A study in Washington D.C. (Notorious in itself for being one of the worst hellholes to drive in the country) found that 500,000 tickets were issued by cameras in that jurisdiction over a year. The glimmering half-a-million is only facile – accidents continued to increase. So much for safety. What’s more interesting is that over $32,000,000 were generated in revenues out of the tickets. Certainly the politicians aren’t getting this money, many of them in fact oppose the damned things in numerous State legislatures, and debates continue to this date over whether there is legal authorization for the machines to act in place of cops – that is, to be the ‘evidence collectors’ of the misdemeanor as it occurs in action. Yes, we’re both lost over the mumbo jumbo. Some lawyers protest that the confusion over what can and cannot act as a police official in itself is enough incentive to outlaw the cameras until judges can make up their minds as a whole. Nevertheless, it is too late to take them down, if the pigs are filling their coffers every year with them, then no doubt they will squeal if any concerned congressmen try to rally for the cameras to be suspended or revoked. Men of the law have not only made themselves look greedy, but they’ve become spoiled and lazy by technology that does their jobs for them. This is intolerable behavior from law enforcement that is supposed to protect our rights, not take them away for personal gain.

I can hear it now – the bullhorn in the traffic circle; – ‘Hark, motorists! Every which way around you is a trap into the pockets of desperate police divisions! Let every man and woman know their right to drive is prohibited by a machine barely passable as any policeman!’ There is no better a time to resist than now. They gaze upon us like the snipers of a warzone, but we must put aside fear of prosecution and fight for the right. The most effective problem-solver would be a small firearm, a paintball gun most preferably, which in one merciful shot can dispense years of potential accidents cameras continue to cause. In more liberal states that outlaw weapons altogether, rest assured, there are always more options to combat our common enemy. Clever citizens in New Jersey have resolved to tape over lenses, or use spray paint to render them useless until some unfortunate public service agent has to clean them up. Perhaps a weekly night-time strikeforce can be assembled from distraught motorists – running on utmost conviction to destroy as many of the machines as humanely possible, waiting for them to be repaired, and to repeat until enemy police surrender the area or just give up entirely. It will require conviction, and constant disobeyance to accomplish this feat.
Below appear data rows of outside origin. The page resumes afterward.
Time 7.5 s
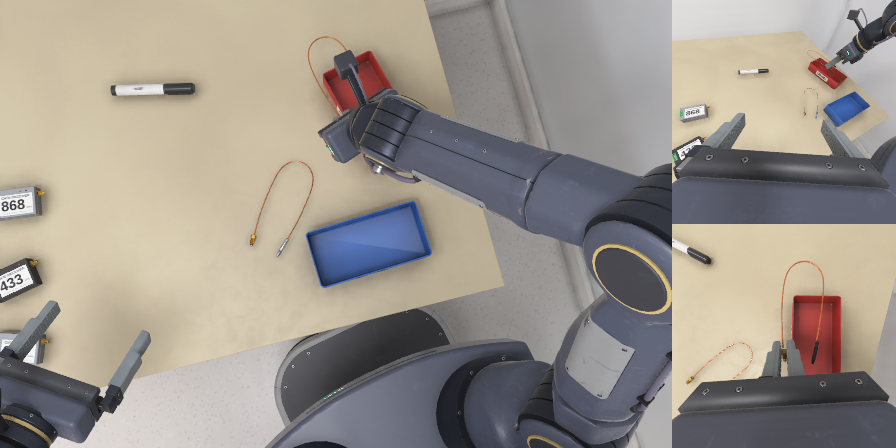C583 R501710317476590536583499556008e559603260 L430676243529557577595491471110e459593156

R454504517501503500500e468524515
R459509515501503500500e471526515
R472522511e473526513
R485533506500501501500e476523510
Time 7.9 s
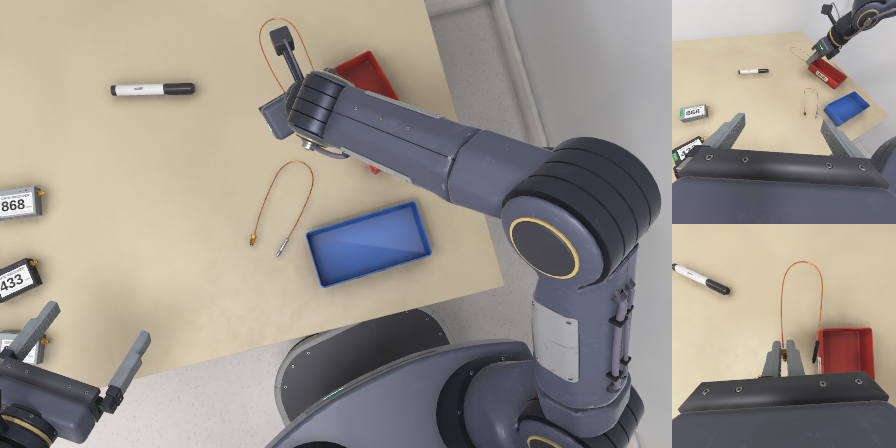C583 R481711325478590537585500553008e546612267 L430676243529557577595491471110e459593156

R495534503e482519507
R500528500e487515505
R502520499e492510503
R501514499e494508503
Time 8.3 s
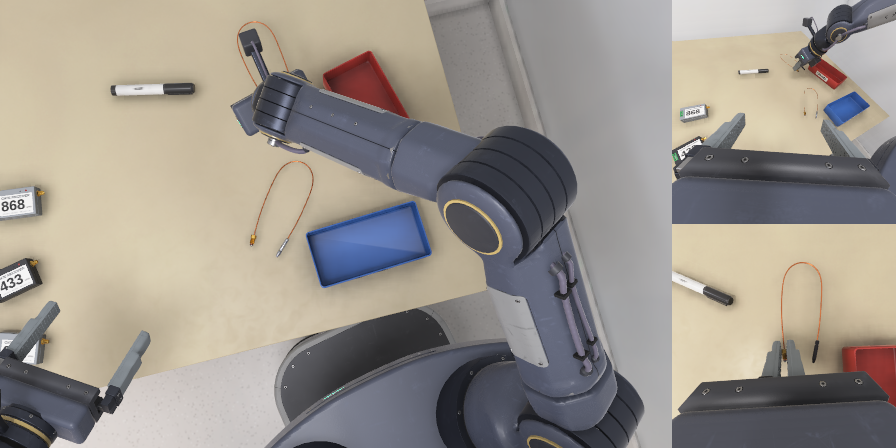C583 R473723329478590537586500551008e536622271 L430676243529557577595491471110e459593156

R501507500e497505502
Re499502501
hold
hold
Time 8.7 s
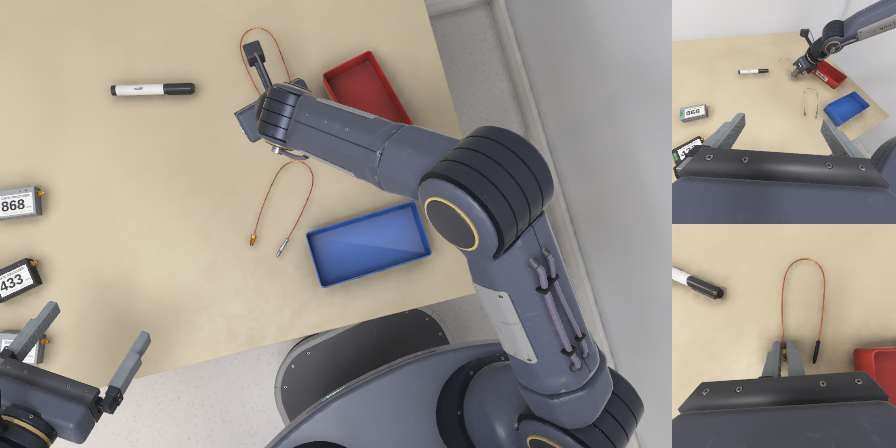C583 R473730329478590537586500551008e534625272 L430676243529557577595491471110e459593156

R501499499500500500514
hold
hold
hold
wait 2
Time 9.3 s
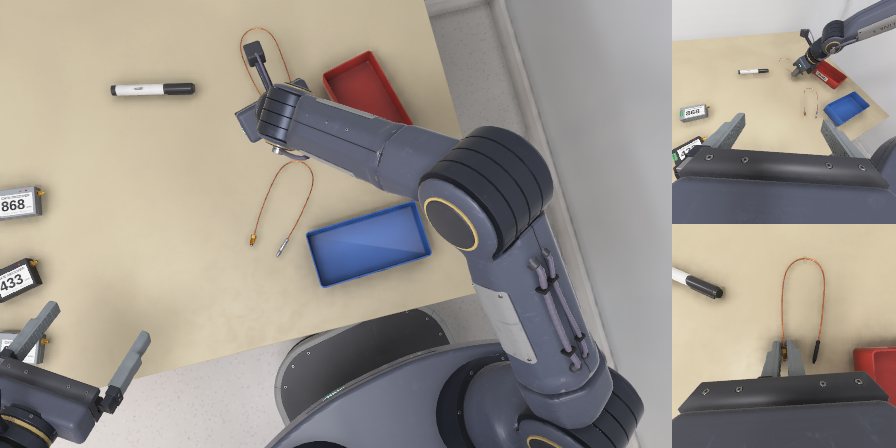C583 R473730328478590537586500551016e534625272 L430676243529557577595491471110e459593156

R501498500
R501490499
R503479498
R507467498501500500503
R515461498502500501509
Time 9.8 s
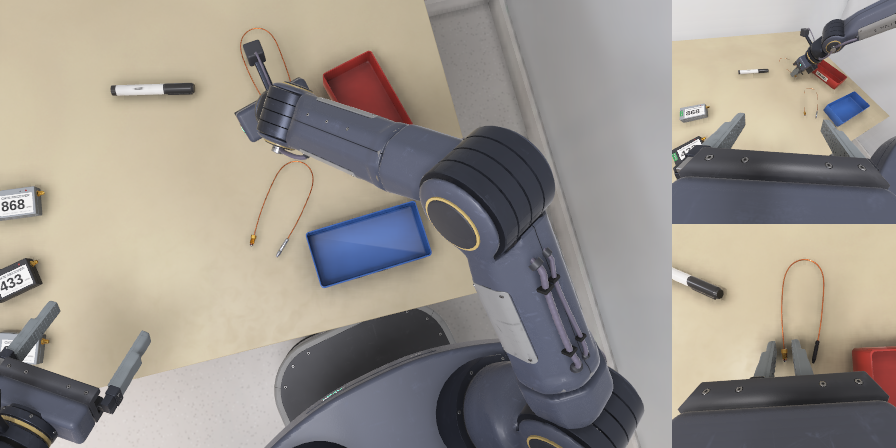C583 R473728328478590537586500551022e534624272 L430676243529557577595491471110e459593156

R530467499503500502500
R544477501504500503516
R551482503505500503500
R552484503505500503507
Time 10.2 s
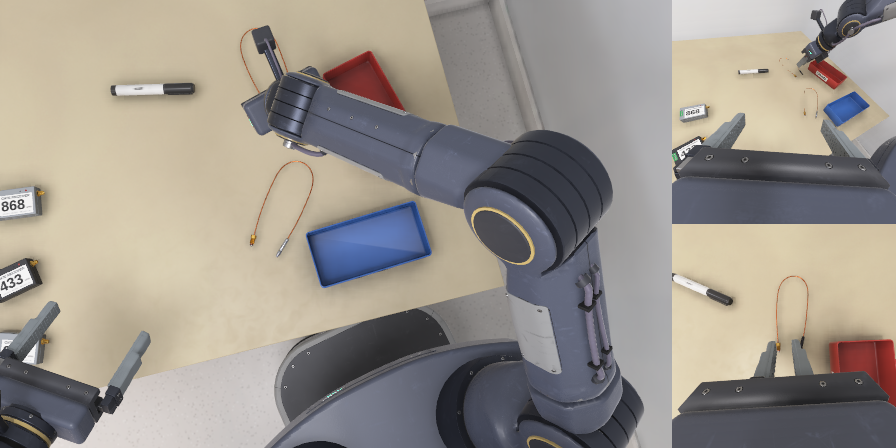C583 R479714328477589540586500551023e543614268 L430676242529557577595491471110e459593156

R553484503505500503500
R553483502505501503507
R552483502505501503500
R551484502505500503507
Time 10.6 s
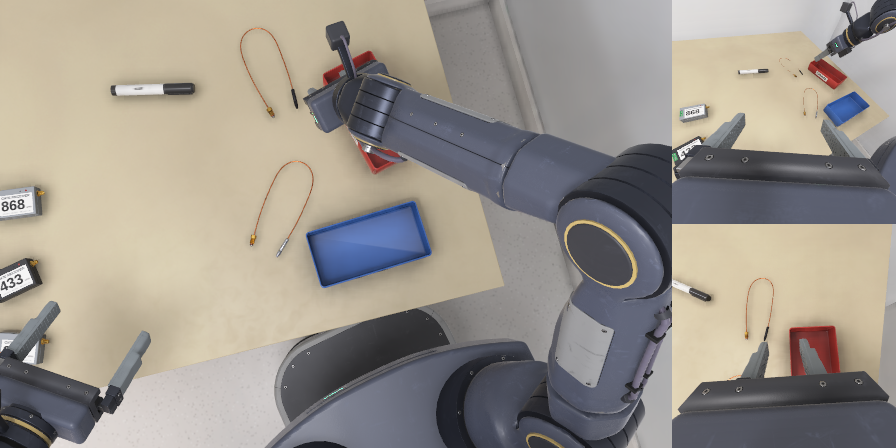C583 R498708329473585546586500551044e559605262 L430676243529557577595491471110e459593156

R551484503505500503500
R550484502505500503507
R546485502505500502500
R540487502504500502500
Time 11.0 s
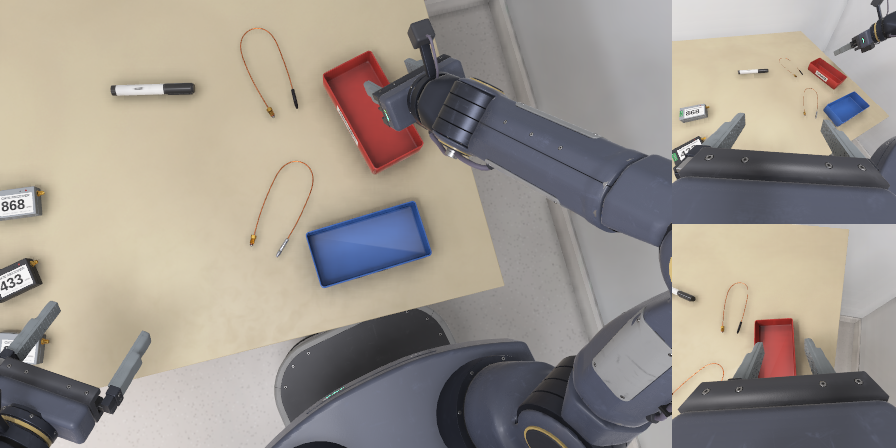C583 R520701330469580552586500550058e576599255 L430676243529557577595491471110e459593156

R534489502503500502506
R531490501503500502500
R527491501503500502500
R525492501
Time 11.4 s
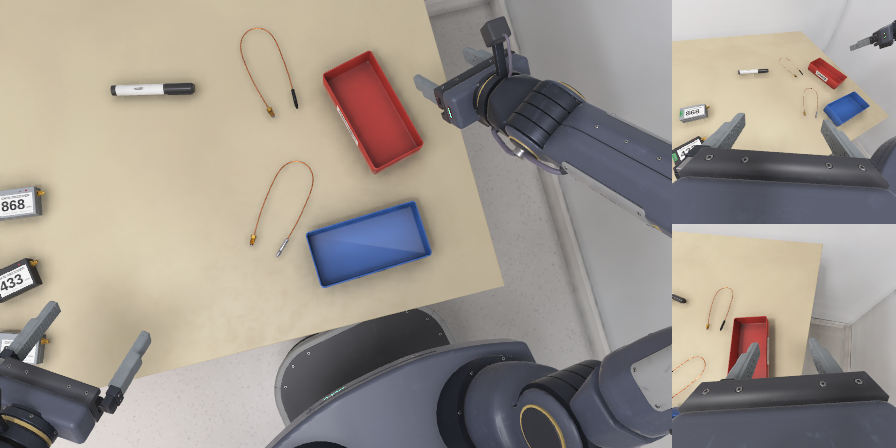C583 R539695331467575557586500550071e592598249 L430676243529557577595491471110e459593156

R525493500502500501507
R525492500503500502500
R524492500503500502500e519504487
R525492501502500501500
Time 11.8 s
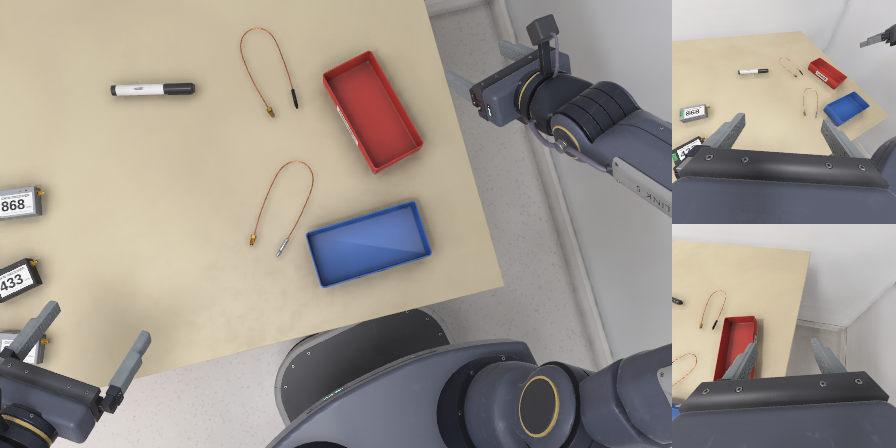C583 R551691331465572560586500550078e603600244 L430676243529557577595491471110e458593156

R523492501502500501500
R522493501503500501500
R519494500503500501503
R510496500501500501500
It may seem not much more typical than what common thugs would commit, but with some sophistication within it I assure you that we can wipe out the machines from block to block with rigid stance until there are no more to irritate us at every turn or stop. Petty squabbles with police who only enforce their paychecks rather than what is morally right will surely follow, but think of men like Martin Luther King Jr. who went to prison for protesting peacefully against a system of segregation. We are no different in this day and age, only we are now battling the apparatus of the common fine.

Who is more the victim, the police officers who refuse to do the job they’ve been so good at for decades once they have to get back to work finally, or the drivers who will potentially take human life only in fear of weapons of the psych? These tools aren’t necessary for society, and we are giving up our rights to let them control our brakes and lights. We should not let ourselves be enslaved to prying eyes who sift through our wallets for every mishap we make. We are human, after all, and understanding that could be the first step to a better tomorrow – one without flickering lights over our windshields and in our eyes if we make that fatal error at the intersection.